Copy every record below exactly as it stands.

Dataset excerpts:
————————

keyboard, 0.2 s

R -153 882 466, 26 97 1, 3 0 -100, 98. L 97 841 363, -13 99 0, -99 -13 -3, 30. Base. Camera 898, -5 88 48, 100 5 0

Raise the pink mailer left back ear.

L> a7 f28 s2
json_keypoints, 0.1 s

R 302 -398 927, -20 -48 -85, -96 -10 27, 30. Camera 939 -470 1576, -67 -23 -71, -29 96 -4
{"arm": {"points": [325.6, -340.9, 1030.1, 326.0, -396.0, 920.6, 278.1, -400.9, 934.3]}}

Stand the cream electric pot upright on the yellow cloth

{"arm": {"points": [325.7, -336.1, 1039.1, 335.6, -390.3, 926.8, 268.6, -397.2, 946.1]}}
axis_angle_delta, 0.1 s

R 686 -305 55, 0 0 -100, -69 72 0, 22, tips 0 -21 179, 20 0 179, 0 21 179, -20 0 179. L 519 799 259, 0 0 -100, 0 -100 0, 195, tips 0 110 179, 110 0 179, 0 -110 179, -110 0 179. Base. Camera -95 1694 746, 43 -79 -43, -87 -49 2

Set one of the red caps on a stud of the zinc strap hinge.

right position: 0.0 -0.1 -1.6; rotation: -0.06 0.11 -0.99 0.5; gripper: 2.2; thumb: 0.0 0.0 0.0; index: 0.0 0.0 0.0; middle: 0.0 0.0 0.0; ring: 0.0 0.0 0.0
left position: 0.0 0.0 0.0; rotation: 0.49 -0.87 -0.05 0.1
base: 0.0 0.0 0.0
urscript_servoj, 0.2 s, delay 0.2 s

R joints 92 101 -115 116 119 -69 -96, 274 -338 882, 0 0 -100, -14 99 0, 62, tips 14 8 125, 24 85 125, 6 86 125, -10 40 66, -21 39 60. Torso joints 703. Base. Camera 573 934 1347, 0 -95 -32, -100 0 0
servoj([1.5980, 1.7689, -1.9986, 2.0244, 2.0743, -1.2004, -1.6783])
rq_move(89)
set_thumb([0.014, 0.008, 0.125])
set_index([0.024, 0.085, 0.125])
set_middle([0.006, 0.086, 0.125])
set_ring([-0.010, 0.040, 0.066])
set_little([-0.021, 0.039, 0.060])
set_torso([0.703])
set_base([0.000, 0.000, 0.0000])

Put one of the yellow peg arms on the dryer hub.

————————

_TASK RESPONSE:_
keyboard, 0.2 s

R -153 882 466, 26 97 1, 3 0 -100, 98. L 97 841 363, -13 99 0, -99 -13 -3, 30. Base. Camera 898, -5 88 48, 100 5 0

Raise the pink mailer left back ear.

L> a7 f28 s2
json_keypoints, 0.1 s

R 302 -398 927, -20 -48 -85, -96 -10 27, 30. Camera 939 -470 1576, -67 -23 -71, -29 96 -4
{"arm": {"points": [325.6, -340.9, 1030.1, 326.0, -396.0, 920.6, 278.1, -400.9, 934.3]}}

Stand the cream electric pot upright on the yellow cloth

{"arm": {"points": [325.7, -336.1, 1039.1, 335.6, -390.3, 926.8, 268.6, -397.2, 946.1]}}
axis_angle_delta, 0.1 s

R 686 -305 55, 0 0 -100, -69 72 0, 22, tips 0 -21 179, 20 0 179, 0 21 179, -20 0 179. L 519 799 259, 0 0 -100, 0 -100 0, 195, tips 0 110 179, 110 0 179, 0 -110 179, -110 0 179. Base. Camera -95 1694 746, 43 -79 -43, -87 -49 2

Set one of the red caps on a stud of the zinc strap hinge.

right position: 0.0 -0.1 -1.6; rotation: -0.06 0.11 -0.99 0.5; gripper: 2.2; thumb: 0.0 0.0 0.0; index: 0.0 0.0 0.0; middle: 0.0 0.0 0.0; ring: 0.0 0.0 0.0
left position: 0.0 0.0 0.0; rotation: 0.49 -0.87 -0.05 0.1
base: 0.0 0.0 0.0
urscript_servoj, 0.2 s, delay 0.2 s

R joints 92 101 -115 116 119 -69 -96, 274 -338 882, 0 0 -100, -14 99 0, 62, tips 14 8 125, 24 85 125, 6 86 125, -10 40 66, -21 39 60. Torso joints 703. Base. Camera 573 934 1347, 0 -95 -32, -100 0 0
servoj([1.5980, 1.7689, -1.9986, 2.0244, 2.0743, -1.2004, -1.6783])
rq_move(89)
set_thumb([0.014, 0.008, 0.125])
set_index([0.024, 0.085, 0.125])
set_middle([0.006, 0.086, 0.125])
set_ring([-0.010, 0.040, 0.066])
set_little([-0.021, 0.039, 0.060])
set_torso([0.703])
set_base([0.000, 0.000, 0.0000])

Put one of the yellow peg arms on the dryer hub.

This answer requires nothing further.